Prior to administering BOTOX, many clinicians perform a Minor's starch iodine test to document the extent and severity of hyperhidrosis in each axilla. This can then be used to mark the skin with a grid of evenly spaced injection sites (Figure 37.1). The approved dose of BOTOX is 50 U per axilla, injected intradermally in 0.1- to 0.2-mL aliquots per injection site using a 30-gauge needle. In the pivotal trials, 100 U were diluted with 4.0 mL of nonpreserved saline. Discomfort with the axillary injections is minimal, and the placing of ice packs on the axillae prior to treatment generally provides sufficient anesthesia. Vibration and topical anesthetic creams have also been successfully employed to reduce pain.
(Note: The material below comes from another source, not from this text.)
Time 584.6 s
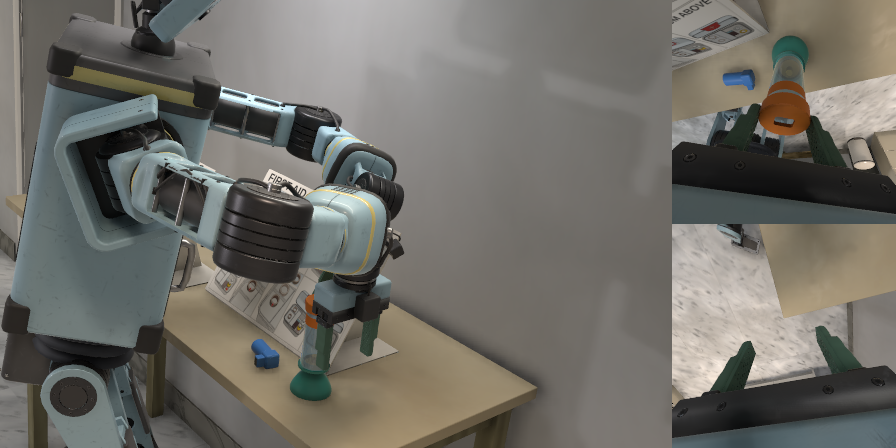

The largest study reported to date was a fifty-two-week, multicenter, double-blind, randomized, placebo-controlled study involving 322 patients with axillary hyperhidrosis (Lowe et al. 2007). The proportion of treatment responders – those achieving a 2-point reduction on the Hyperhidrosis Disease Severity Scale (HDSS) – was significantly greater four weeks after treatment with BOTOX 75 U or BOTOX 50 U than after treatment with placebo (75% and 75% versus 25%; p < 0.001). The median duration of effect of BOTOX treatment was approximately six and a half months.
The most common cosmetic procedure in the United States currently is treatment with botulinum toxin A. It has been proven as a safe and effective treatment for improvement of glabellar lines. It is also commonly used to treat rhytids in the forehead, periocular, perinasal, periorbital, chin, and platysmal areas, among others. Given its extensive safety history and the use of the material in millions of patients for over twenty years, along with its high satisfaction profile and ease of use, knowledge of this treatment is of paramount importance for practicing aesthetic physicians.
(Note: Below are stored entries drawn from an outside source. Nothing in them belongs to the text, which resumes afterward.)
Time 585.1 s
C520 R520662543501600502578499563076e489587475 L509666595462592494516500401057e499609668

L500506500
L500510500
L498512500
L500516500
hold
Clostridium botulinum toxin type A (BTX-A), developed and marketed as BOTOX Cosmetic by Allergan Inc., is the first type A botulinum toxin approved in the United States and is supplied as a vacuum-dried powder, 100 units per vial. Of note, different botulinum toxins are defined and treated as different products by the Food and Drug Administration (FDA) and other international regulatory agencies. The FDA does not recognize generic biologics (such as botulinum toxins) because the different manufacturing processes alter the final products significantly. Units of BOTOX Cosmetic are not interchangeable with units of other types of botulinum toxin, and there is no recognized conversion factor between different types of botulinum toxin. This is clear since the dose response curves of different toxins are not parallel to each other and the optimal ratio between products appears to be different for different indications. Unreconstituted BOTOX Cosmetic should be stored at 2–8 degrees Celsius.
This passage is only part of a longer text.